The patient is a 59-year-old woman who had experienced a fracture of her left proximal femur at age 32. Radiographs revealed a fracture of the femoral neck through an abnormal expansile, ground-glass­like area. A whole-body technetium-99m methylene disphosphonate (MDP) bone scan was performed, showing in addition to the left femur, several areas of abnormal radiotracer uptake, including the left mandible, both humeri, and the left tibia (Figure 1). Magnetic resonance images (MRI) of the right hip were obtained subsequently (Figure 2). Her medical history was significant for precocious puberty, hypothyroidism, and the presence of skin café-au-lait spots.

DIAGNOSIS

Fibrous dysplasia and intramuscular myxomas: Mazabraud's syndrome

IMAGING FINDINGS

Radiographs show ground-glass areas involving the left femur, tibia, and fibula (Figure 3). A whole-body technetium-99m MDP bone scan revealed abnormal areas of radiotracer uptake involving the right proximal femur, the right mandible, both humeri, and the left tibia.

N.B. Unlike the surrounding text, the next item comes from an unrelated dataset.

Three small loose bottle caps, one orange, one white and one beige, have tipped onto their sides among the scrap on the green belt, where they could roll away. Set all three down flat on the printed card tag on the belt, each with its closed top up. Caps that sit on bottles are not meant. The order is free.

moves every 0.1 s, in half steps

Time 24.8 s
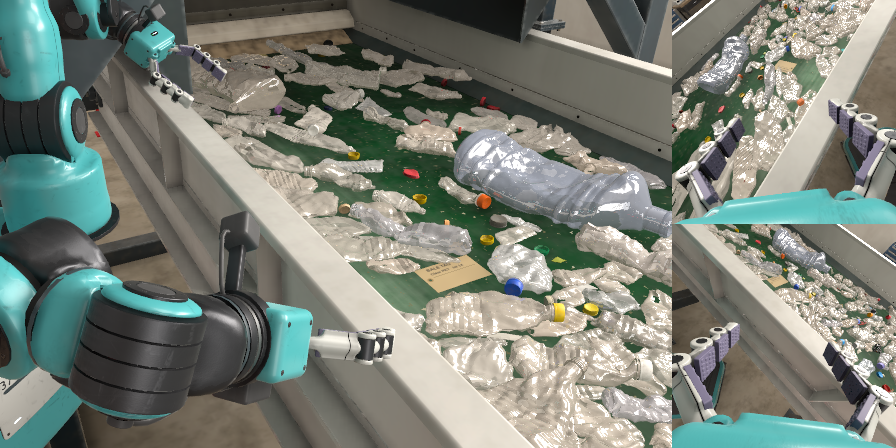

MRI of the patient's left hip showed multiple, well demarcated, intramuscular soft-tissue masses of different sizes, which were characterized by a low signal intensity (SI) on T1-weighted images and a high SI on T2-weighted images (Figure 2).

DISCUSSION

Mazabraud's syndrome is a rare entity represented by the association of fibrous dysplasia and intramuscular myxomas. Their association was first reported in 1957 by A. Mazabraud, a French physican. ¹ Mazabraud's syndrome does not appear to be hereditary and occurs mostly in women. The myxomas tend to develop and congregate around the thighs, buttocks, and shoulder regions. Their neoplastic nature has been questioned over time. Considering their tendency to group close to the affected segments of the bone involved by fibrous dysplasia, they are believed to be a reactive phenomenon due to local mechanical stress factors. Supporting this hypothesis is the fact that, histologically, they appear to be very close to synovial mucoid cysts occurring in stressed articulations. ² Others hypothesize that they may be extraosseous manifestations of fibrous dysplasia. ³ When compared with isolated myxomas, their tendency to reoccur after removal is very low; however, note the postsurgical recurrence in this patient. As in our patient, the polyostotic form of fibrous dysplasia is predominant. Malignant transformation (eg, osteosarcoma, fibrosarcoma) in Mazabraud's syndrome has been reported, but the incidence remains very low. ^2,4 For the myxomas, early surgery is usually advocated, ⁴ since involvement of neurovascular structures in advanced cases renders excisions more laborious.

MRI has been used to evaluate the syndrome. ^5,6 We found it a more useful imaging tool than the CT scan for presurgical evaluation of the anatomy and the extent of the lesion. Awareness of the syndrome and its presentation is essential in distinguishing myxomas from other malignant mesenchyal tumors with myxomal components such as liposarcomas, botyroid-type rhabdomyosarcomas, malignant fibrous histocytomas, extraskeletal chondrosarcomas, and neurofibromatosis, and consequently precluding the need for additional expensive and often stressful investigations.